Timor sets sea boundaries
Timor sets sea boundaries Ignoring Australia's Claim (ABC)
AM - Friday, July 12, 2002 8:14
LINDA MOTTRAM: East Timor's fledgling Parliament has made a key decision about the nation's borders, which could be the first big test of its relations with Australia. It's declared a maritime boundary with Australia that would give East Timor full ownership of lucrative oil and gas deposits, which now fall inside Australian waters.
From Darwin, Anne Barker reports.
ANNE BARKER: It's a high stakes gamble that could bring vast wealth to a struggling nation or end in an international legal wrangle. East Timor has formally staked a claim to huge oil and gas reserves that Australia counts as its own, and on a trade visit to Darwin, East Timor's President, Xanana Gusmao, put his nation's cards squarely on the table.
XANANA GUSMAO: We are not asking for less or more than the international law allow us to claim.
ANNE BARKER: East Timor's parliament has approved legislation that puts the maritime boundary with Australia 200 nautical miles from the Timorese coast, well beyond the halfway mark. It takes in all of the lucrative Sunrise field, 80% of which is now in Australian waters, and other vast reserves Australia partly or wholly owns. Jonathan Morrow heads the East Timorese government's Timor Sea office in Dili.
JONATHAN MORROW: Well there's nothing in international law that requires us to limit our claim to a halfway mark. All East Timor is doing is making the maximum claim to which it is entitled under international law.
ANNE BARKER: Do you agree that it could be seen as provocative?
JONATHAN MORROW: No I don't believe that the Australian government will see that as provocative. All we're doing is exercising the right of any newly independent nation, which has no maritime boundaries.

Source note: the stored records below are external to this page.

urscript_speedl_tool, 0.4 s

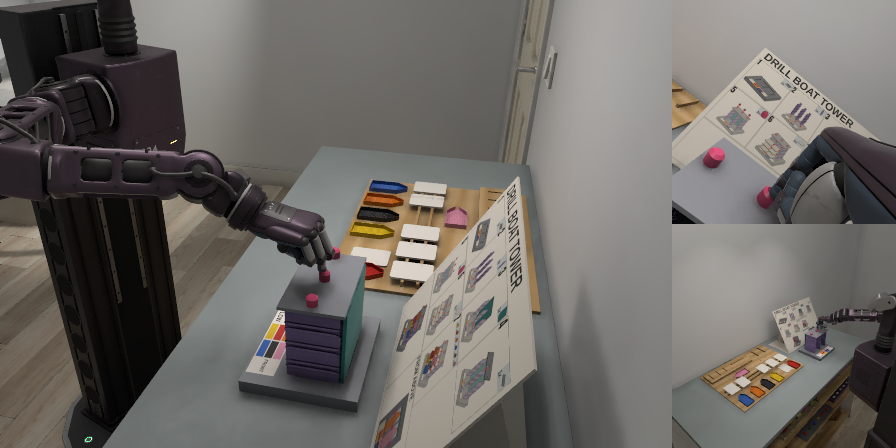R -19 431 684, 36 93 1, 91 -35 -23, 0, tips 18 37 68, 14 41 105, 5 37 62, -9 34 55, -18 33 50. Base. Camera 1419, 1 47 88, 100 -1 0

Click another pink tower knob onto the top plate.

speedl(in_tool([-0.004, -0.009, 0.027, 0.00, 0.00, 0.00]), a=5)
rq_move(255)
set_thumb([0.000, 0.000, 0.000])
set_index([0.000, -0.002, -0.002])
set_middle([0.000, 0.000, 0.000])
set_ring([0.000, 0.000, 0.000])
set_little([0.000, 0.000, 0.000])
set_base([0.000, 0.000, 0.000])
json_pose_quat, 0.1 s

ANNE BARKER: In Australia's eyes, its own territorial waters extend to the edge of the continental shelf, conveniently north of the seabed's biggest spoils. It all depends now on the extent of Australia's goodwill and international law expert, Donald Rothwell, believes Australia has the upper hand.
DONALD ROTHWELL: The Timor Sea Treaty concluded back in May between Australia and East Timor does in fact recognise that there is continuing obligation to negotiate a permanent boundary between the two countries. But of course we know, that Australia has removed itself from the jurisdiction of the International Court of Justice and as a result it will impossible for East Timor to force this case into the ICJ.
ANNE BARKER: So who's going to ultimately win?
DONALD ROTHWELL: Well that's a very difficult one to say at the moment. I think that there is certainly some prospect of East Timor trying to launch some litigation against Australia, whether that litigation would be successful or not remains to be seen. But it's quite clear that, as I said, from this action that East Timor is not going to step down or step away from this particular dispute.
LINDA MOTTRAM: International law expert, Don Rothwell, from Sydney University, speaking to Anne Barker.